Sword over his shoulder, Saun trod determinedly back through the grove and out toward the boggy patch, his boots squelching in the mud from last night’s rain. He slowed, trying to pick his way more cleanly upon clumps of dead grasses, and peered down into the mud pots with a look of curious revulsion.

The unformed monsters therein were in a revolting enough state, distorted past any hope of returning to their animal lives, and equally far from transformation to their mock-human forms. Innocent but doomed. Dag’s brow furrowed. So—if their transformation could somehow be completed, with the malice dead would they switch their slavish allegiance to the Lakewalker makers?

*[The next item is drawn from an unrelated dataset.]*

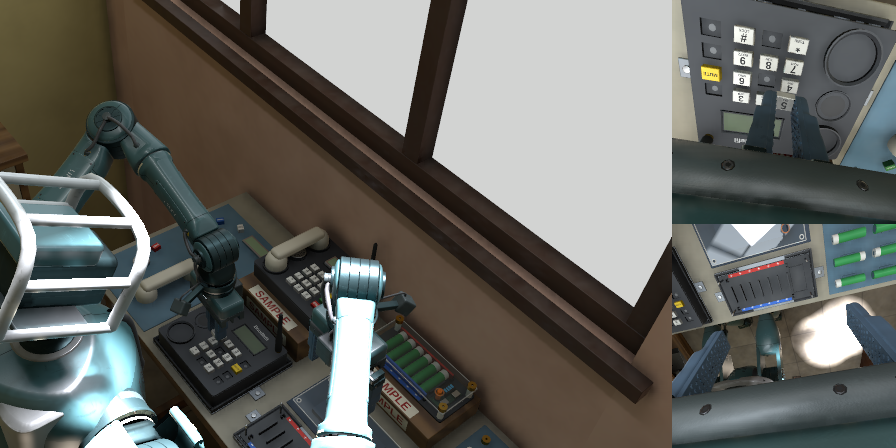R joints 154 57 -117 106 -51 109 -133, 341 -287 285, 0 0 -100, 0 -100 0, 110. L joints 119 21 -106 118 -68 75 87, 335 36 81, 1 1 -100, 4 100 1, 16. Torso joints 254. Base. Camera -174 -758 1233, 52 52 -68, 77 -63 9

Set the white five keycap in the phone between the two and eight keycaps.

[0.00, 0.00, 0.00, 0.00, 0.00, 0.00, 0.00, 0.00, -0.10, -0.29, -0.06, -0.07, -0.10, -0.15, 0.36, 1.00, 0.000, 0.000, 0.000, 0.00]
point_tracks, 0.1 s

It was a disturbing idea, as if Dag’s brain didn’t teem with enough of those already. The more disturbing for being seductive. Powerful subhuman servants might be used for a multitude of desperately needed tasks. Had the mage-lords of old made something like them? All malices seemed to hatch with the knowledge, not to mention the compulsion, of such makings, which suggested it was an old, old skill. But the mud-slaves presumably would require a continuous supply of ground reinforcement to live, making them lethally expensive to maintain.